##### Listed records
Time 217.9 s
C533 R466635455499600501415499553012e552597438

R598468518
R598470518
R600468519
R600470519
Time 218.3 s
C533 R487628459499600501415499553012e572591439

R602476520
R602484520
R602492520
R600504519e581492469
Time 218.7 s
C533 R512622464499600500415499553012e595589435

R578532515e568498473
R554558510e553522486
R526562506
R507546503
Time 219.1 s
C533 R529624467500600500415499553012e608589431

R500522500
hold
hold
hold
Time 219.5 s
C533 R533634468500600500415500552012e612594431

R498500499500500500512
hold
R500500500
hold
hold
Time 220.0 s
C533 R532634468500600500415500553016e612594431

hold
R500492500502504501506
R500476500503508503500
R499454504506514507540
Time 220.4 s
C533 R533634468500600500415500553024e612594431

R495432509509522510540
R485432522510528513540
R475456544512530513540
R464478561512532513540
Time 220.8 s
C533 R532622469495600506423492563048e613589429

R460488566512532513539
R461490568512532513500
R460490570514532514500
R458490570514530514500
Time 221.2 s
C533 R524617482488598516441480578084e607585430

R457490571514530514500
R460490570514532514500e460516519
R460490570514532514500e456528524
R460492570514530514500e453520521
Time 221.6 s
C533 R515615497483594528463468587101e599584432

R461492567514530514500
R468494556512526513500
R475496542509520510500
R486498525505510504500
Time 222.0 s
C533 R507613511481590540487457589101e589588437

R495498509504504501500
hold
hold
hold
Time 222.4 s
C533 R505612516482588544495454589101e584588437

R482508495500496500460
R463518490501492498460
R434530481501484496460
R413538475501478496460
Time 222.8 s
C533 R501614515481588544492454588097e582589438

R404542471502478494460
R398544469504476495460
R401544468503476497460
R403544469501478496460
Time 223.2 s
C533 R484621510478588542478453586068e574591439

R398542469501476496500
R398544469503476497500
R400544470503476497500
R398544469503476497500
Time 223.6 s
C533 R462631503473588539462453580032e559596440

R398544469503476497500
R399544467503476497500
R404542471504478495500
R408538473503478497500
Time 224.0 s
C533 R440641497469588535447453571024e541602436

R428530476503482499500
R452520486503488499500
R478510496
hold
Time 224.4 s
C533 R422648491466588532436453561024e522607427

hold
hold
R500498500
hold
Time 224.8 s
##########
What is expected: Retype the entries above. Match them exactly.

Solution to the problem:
Time 217.9 s
C533 R466635455499600501415499553012e552597438

R598468518
R598470518
R600468519
R600470519
Time 218.3 s
C533 R487628459499600501415499553012e572591439

R602476520
R602484520
R602492520
R600504519e581492469
Time 218.7 s
C533 R512622464499600500415499553012e595589435

R578532515e568498473
R554558510e553522486
R526562506
R507546503
Time 219.1 s
C533 R529624467500600500415499553012e608589431

R500522500
hold
hold
hold
Time 219.5 s
C533 R533634468500600500415500552012e612594431

R498500499500500500512
hold
R500500500
hold
hold
Time 220.0 s
C533 R532634468500600500415500553016e612594431

hold
R500492500502504501506
R500476500503508503500
R499454504506514507540
Time 220.4 s
C533 R533634468500600500415500553024e612594431

R495432509509522510540
R485432522510528513540
R475456544512530513540
R464478561512532513540
Time 220.8 s
C533 R532622469495600506423492563048e613589429

R460488566512532513539
R461490568512532513500
R460490570514532514500
R458490570514530514500
Time 221.2 s
C533 R524617482488598516441480578084e607585430

R457490571514530514500
R460490570514532514500e460516519
R460490570514532514500e456528524
R460492570514530514500e453520521
Time 221.6 s
C533 R515615497483594528463468587101e599584432

R461492567514530514500
R468494556512526513500
R475496542509520510500
R486498525505510504500
Time 222.0 s
C533 R507613511481590540487457589101e589588437

R495498509504504501500
hold
hold
hold
Time 222.4 s
C533 R505612516482588544495454589101e584588437

R482508495500496500460
R463518490501492498460
R434530481501484496460
R413538475501478496460
Time 222.8 s
C533 R501614515481588544492454588097e582589438

R404542471502478494460
R398544469504476495460
R401544468503476497460
R403544469501478496460
Time 223.2 s
C533 R484621510478588542478453586068e574591439

R398542469501476496500
R398544469503476497500
R400544470503476497500
R398544469503476497500
Time 223.6 s
C533 R462631503473588539462453580032e559596440

R398544469503476497500
R399544467503476497500
R404542471504478495500
R408538473503478497500
Time 224.0 s
C533 R440641497469588535447453571024e541602436

R428530476503482499500
R452520486503488499500
R478510496
hold
Time 224.4 s
C533 R422648491466588532436453561024e522607427

hold
hold
R500498500
hold
Time 224.8 s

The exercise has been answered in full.